The computer can learn “supervised”

Artificial intelligence describes the ability of computer programs to learn. There are two paths for this learning.The first involves “supervised learning”. Researchers show the computer a large number of similar things, teaching it what is right or wrong, healthy or sick, depending on the question. The idea behind this: If the computer gets enough input, it can eventually make the distinction itself. In this way, it can not only take a lot of work off the hands of physicians, it can also improve the quality of diagnosis and treatment.
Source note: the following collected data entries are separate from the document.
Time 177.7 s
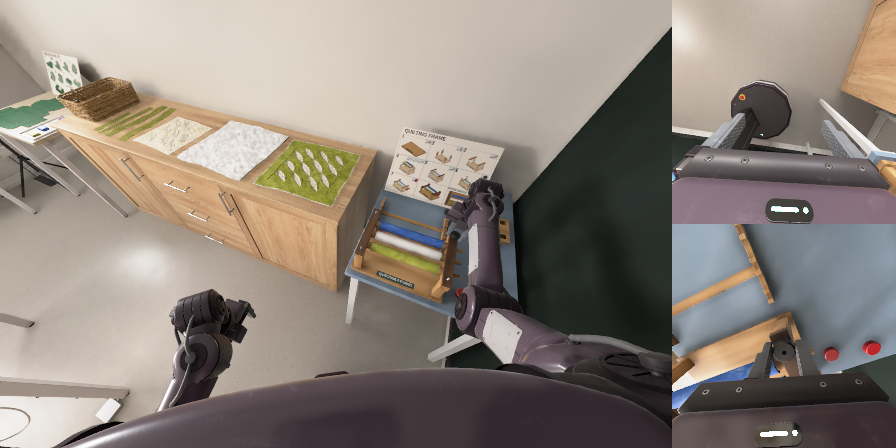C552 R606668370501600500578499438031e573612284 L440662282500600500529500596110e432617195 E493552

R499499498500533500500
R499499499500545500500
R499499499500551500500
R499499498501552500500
What is machine learning? (in German)

Audio File

In this podcast, Julia Schnabel explains how machine learning works and why the term is not ideal.
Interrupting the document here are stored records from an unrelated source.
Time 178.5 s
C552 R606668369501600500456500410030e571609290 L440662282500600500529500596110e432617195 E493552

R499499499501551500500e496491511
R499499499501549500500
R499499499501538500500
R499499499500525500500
Making early diagnoses from ultrasound images

A practical example: Julia Schnabel and her research group are training an algorithm to measure the placenta in pregnant women. The placenta provides nourishment for the unborn child in the womb. If the placenta is too small, the unborn child will not receive enough supply. The child may have to be delivered earlier to prevent permanent damage. However, because it has been difficult to determine the size of the placenta and its ability to provide nourishment, doctors pay particular attention to the growth of the child during check-ups - a potential undersupply therefore only becomes visible through its subsequent effects.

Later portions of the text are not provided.